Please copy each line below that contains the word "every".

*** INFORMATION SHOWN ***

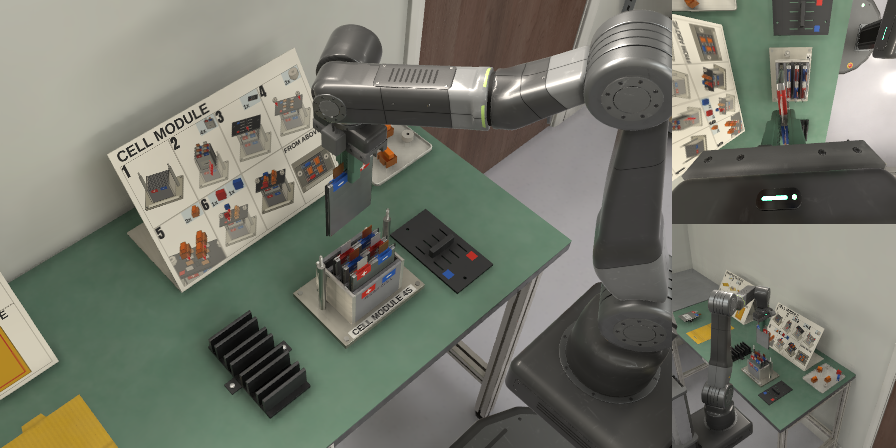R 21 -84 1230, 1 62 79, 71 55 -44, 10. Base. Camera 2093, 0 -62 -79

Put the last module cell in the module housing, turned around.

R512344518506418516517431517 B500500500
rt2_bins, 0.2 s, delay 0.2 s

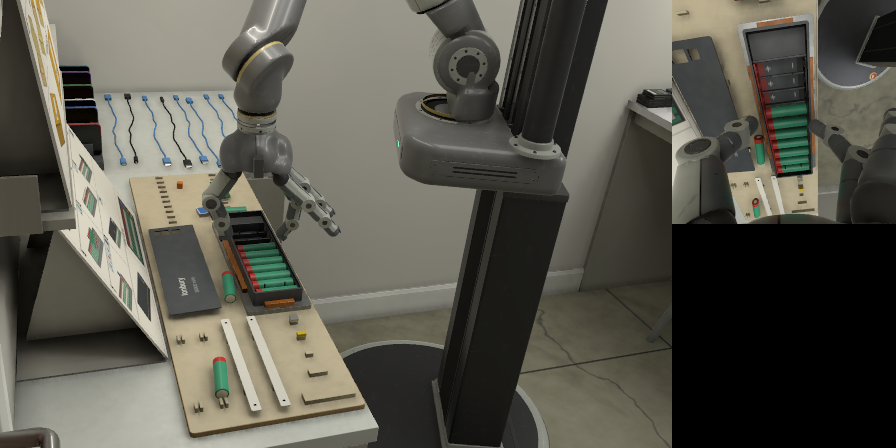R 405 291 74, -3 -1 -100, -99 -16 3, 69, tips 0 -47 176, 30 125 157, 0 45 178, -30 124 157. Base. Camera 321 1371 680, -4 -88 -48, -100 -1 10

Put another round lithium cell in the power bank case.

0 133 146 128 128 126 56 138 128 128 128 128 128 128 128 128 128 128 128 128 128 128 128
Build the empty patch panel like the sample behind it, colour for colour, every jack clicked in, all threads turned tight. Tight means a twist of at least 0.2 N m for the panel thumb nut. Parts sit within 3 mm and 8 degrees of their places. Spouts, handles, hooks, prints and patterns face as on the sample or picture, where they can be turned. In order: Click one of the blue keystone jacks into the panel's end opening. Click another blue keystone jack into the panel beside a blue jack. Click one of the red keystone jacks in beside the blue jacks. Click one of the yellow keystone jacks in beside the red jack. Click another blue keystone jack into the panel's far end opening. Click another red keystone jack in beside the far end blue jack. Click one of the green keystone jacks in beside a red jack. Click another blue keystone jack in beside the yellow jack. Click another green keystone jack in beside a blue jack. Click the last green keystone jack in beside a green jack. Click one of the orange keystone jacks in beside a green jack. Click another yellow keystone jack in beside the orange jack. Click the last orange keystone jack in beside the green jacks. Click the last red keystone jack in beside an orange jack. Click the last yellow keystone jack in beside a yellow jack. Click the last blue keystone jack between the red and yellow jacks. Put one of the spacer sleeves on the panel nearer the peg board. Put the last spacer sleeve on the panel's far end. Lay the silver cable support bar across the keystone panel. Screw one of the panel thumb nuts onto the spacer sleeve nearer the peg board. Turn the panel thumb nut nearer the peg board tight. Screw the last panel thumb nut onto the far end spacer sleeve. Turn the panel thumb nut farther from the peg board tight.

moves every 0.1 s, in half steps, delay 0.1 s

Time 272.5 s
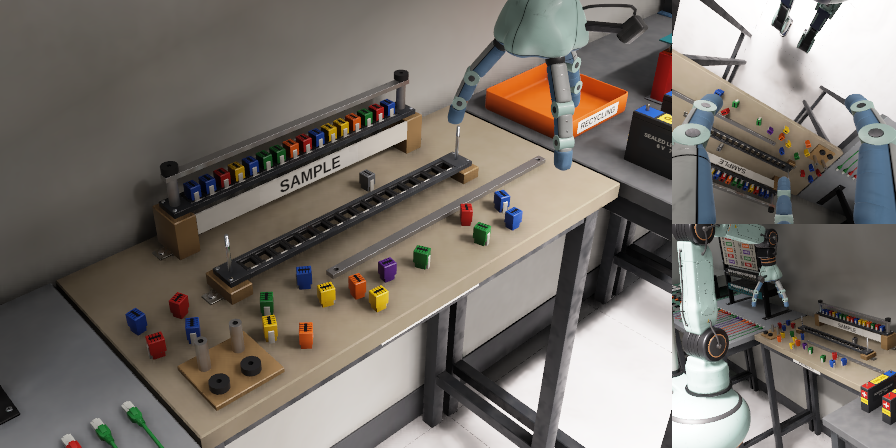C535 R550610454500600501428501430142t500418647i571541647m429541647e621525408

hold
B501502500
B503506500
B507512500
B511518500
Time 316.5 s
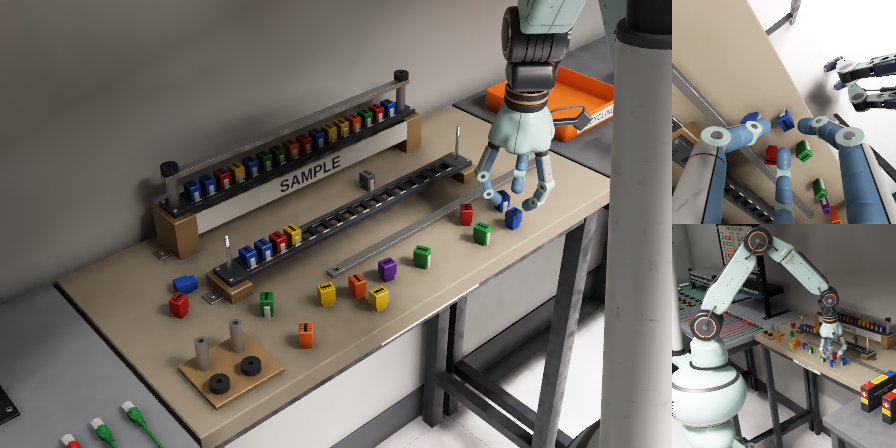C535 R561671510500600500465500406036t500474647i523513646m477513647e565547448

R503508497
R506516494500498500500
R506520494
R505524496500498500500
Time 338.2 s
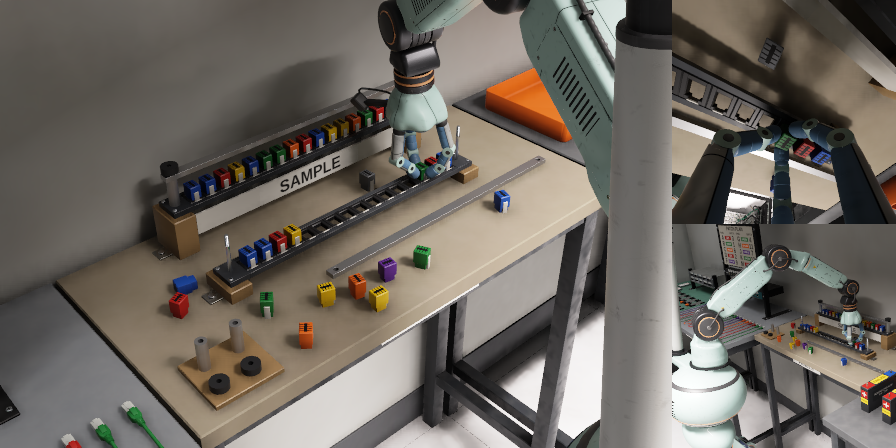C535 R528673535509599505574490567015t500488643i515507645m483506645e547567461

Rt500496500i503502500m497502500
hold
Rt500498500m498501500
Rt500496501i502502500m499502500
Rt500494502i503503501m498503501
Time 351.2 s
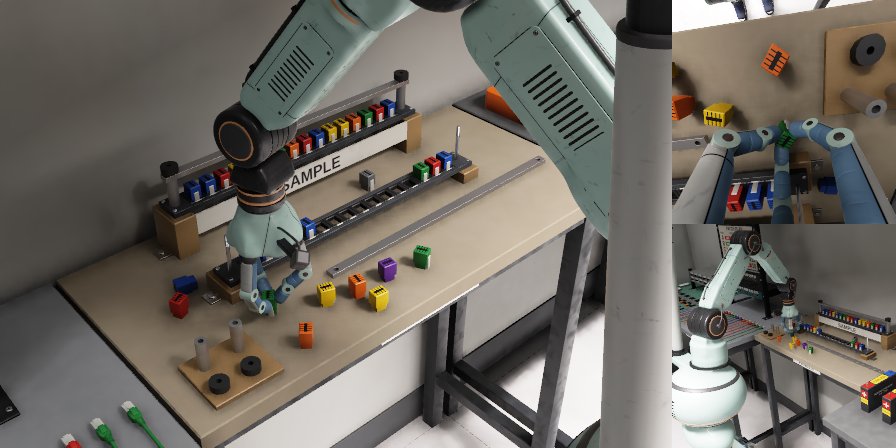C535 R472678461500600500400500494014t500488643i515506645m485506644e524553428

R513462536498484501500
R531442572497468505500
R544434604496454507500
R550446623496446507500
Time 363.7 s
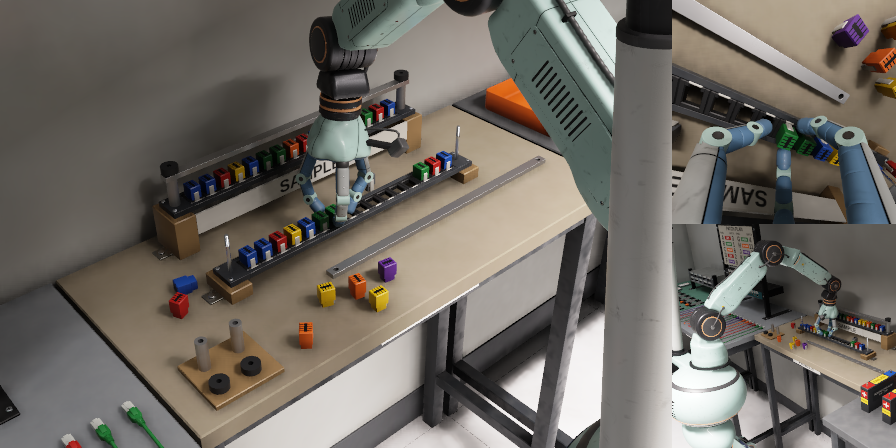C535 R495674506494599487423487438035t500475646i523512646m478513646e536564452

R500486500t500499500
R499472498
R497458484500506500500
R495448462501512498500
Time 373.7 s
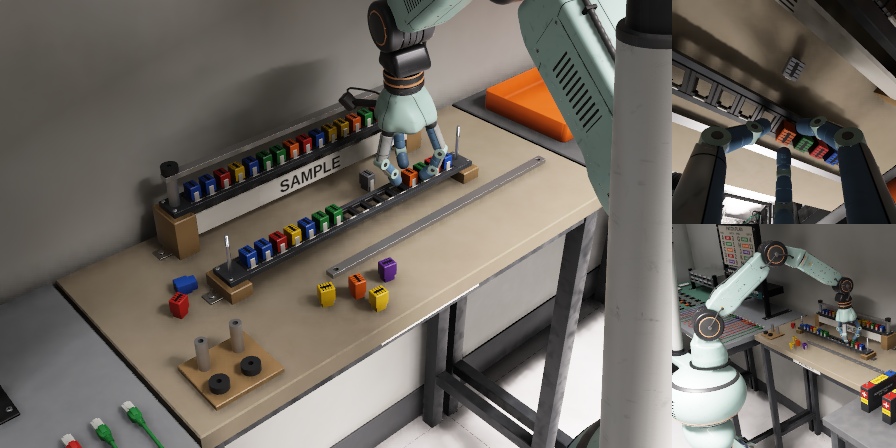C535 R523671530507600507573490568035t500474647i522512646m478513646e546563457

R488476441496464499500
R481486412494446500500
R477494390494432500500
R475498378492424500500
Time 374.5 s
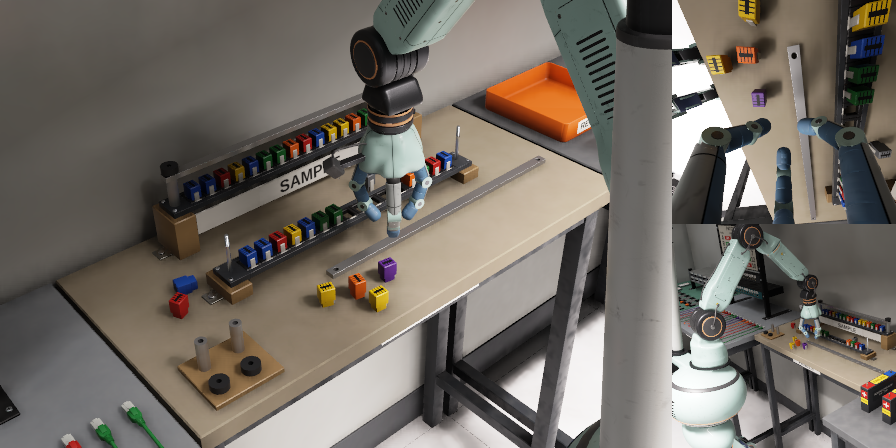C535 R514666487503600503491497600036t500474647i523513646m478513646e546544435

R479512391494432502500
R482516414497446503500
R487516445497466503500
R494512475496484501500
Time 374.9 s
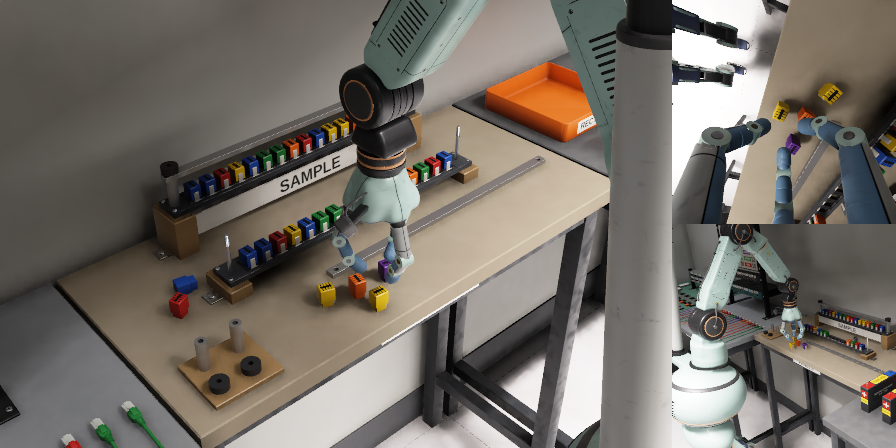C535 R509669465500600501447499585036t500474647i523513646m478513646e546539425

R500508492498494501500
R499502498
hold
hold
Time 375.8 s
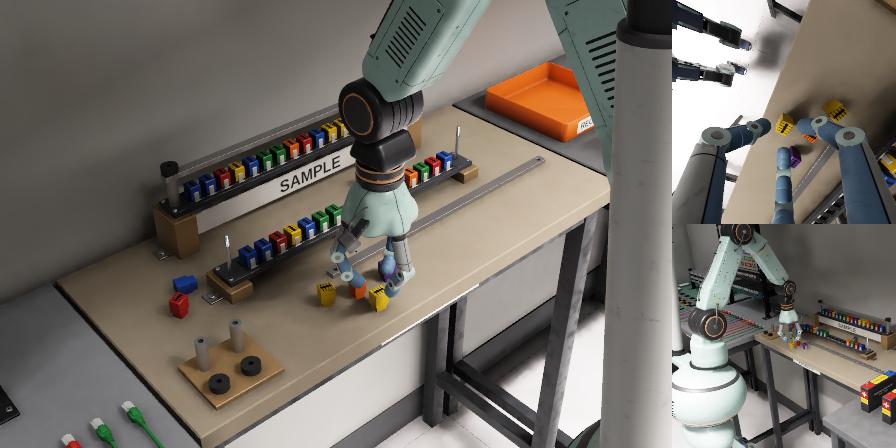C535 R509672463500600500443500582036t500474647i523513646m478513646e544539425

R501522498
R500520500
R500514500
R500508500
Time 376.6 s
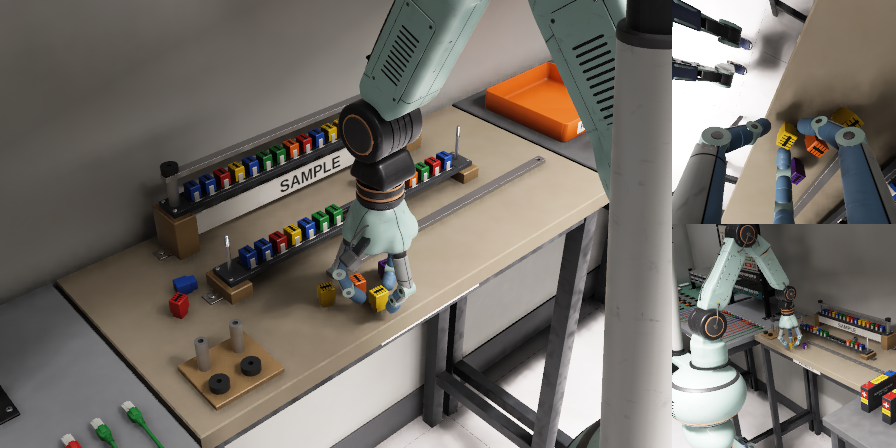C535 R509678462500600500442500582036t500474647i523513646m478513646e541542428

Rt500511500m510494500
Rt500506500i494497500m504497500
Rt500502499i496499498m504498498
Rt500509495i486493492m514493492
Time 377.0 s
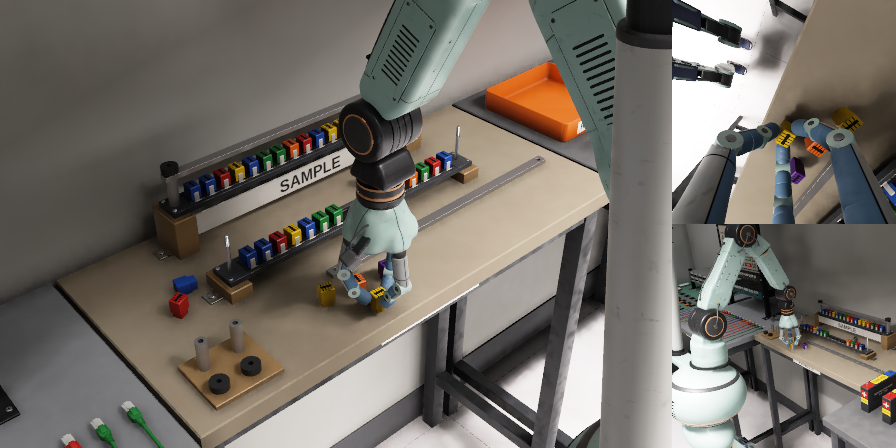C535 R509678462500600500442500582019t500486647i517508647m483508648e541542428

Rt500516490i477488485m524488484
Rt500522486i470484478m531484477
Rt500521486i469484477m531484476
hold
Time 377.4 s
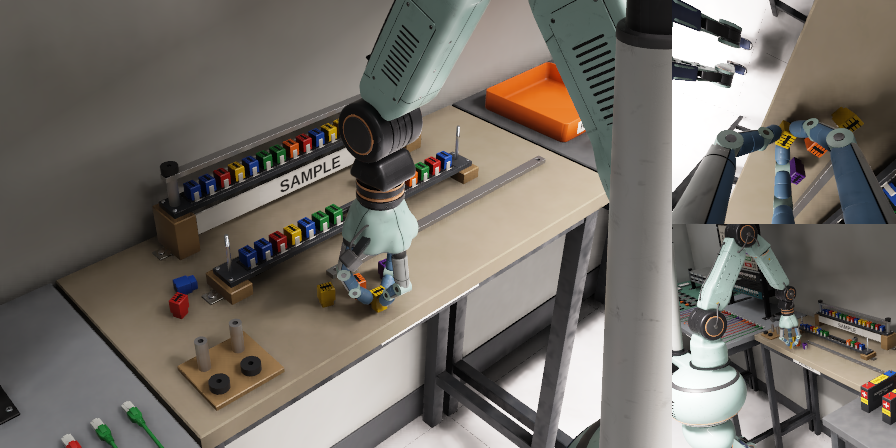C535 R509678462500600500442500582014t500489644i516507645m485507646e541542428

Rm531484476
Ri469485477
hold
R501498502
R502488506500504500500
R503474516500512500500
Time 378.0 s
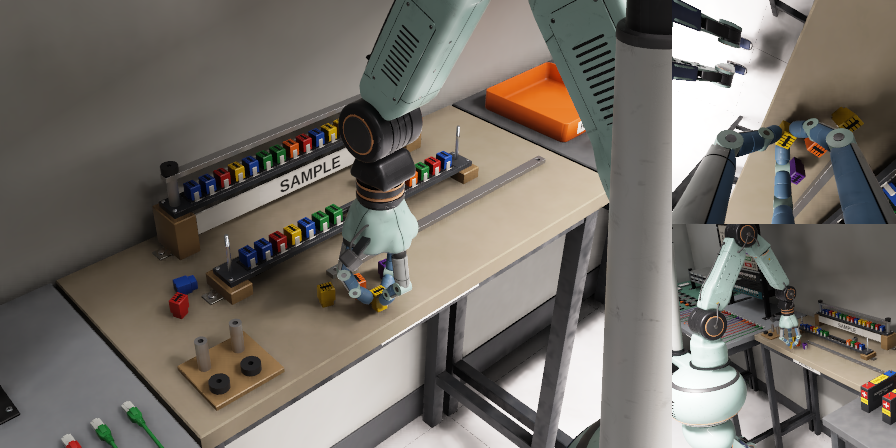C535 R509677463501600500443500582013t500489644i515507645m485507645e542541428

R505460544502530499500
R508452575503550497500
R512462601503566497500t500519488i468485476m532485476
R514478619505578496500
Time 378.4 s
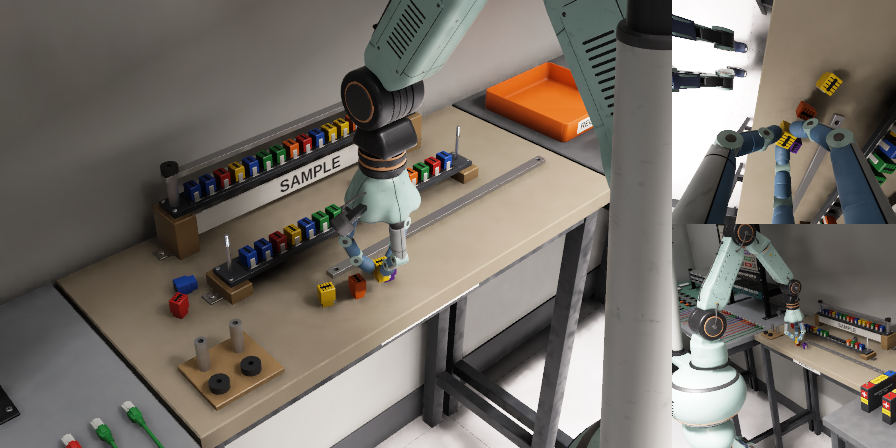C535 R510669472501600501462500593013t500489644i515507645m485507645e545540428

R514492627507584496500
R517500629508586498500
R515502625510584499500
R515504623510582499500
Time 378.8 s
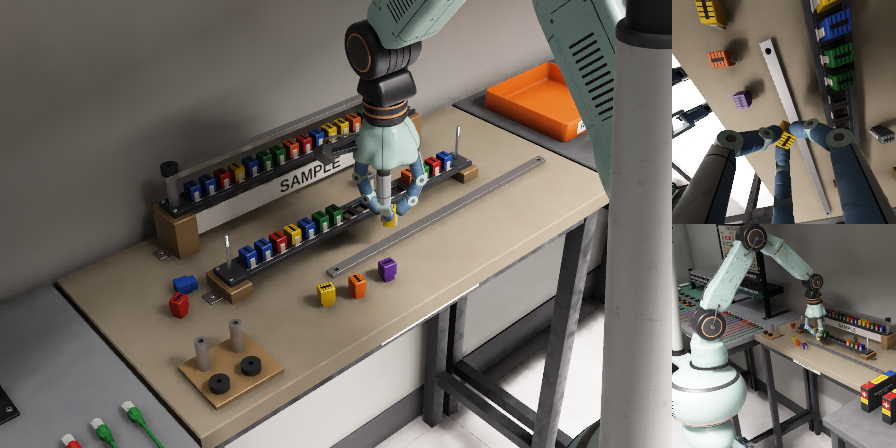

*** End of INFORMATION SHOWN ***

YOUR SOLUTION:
Build the empty patch panel like the sample behind it, colour for colour, every jack clicked in, all threads turned tight. Tight means a twist of at least 0.2 N m for the panel thumb nut. Parts sit within 3 mm and 8 degrees of their places. Spouts, handles, hooks, prints and patterns face as on the sample or picture, where they can be turned. In order: Click one of the blue keystone jacks into the panel's end opening. Click another blue keystone jack into the panel beside a blue jack. Click one of the red keystone jacks in beside the blue jacks. Click one of the yellow keystone jacks in beside the red jack. Click another blue keystone jack into the panel's far end opening. Click another red keystone jack in beside the far end blue jack. Click one of the green keystone jacks in beside a red jack. Click another blue keystone jack in beside the yellow jack. Click another green keystone jack in beside a blue jack. Click the last green keystone jack in beside a green jack. Click one of the orange keystone jacks in beside a green jack. Click another yellow keystone jack in beside the orange jack. Click the last orange keystone jack in beside the green jacks. Click the last red keystone jack in beside an orange jack. Click the last yellow keystone jack in beside a yellow jack. Click the last blue keystone jack between the red and yellow jacks. Put one of the spacer sleeves on the panel nearer the peg board. Put the last spacer sleeve on the panel's far end. Lay the silver cable support bar across the keystone panel. Screw one of the panel thumb nuts onto the spacer sleeve nearer the peg board. Turn the panel thumb nut nearer the peg board tight. Screw the last panel thumb nut onto the far end spacer sleeve. Turn the panel thumb nut farther from the peg board tight.
moves every 0.1 s, in half steps, delay 0.1 s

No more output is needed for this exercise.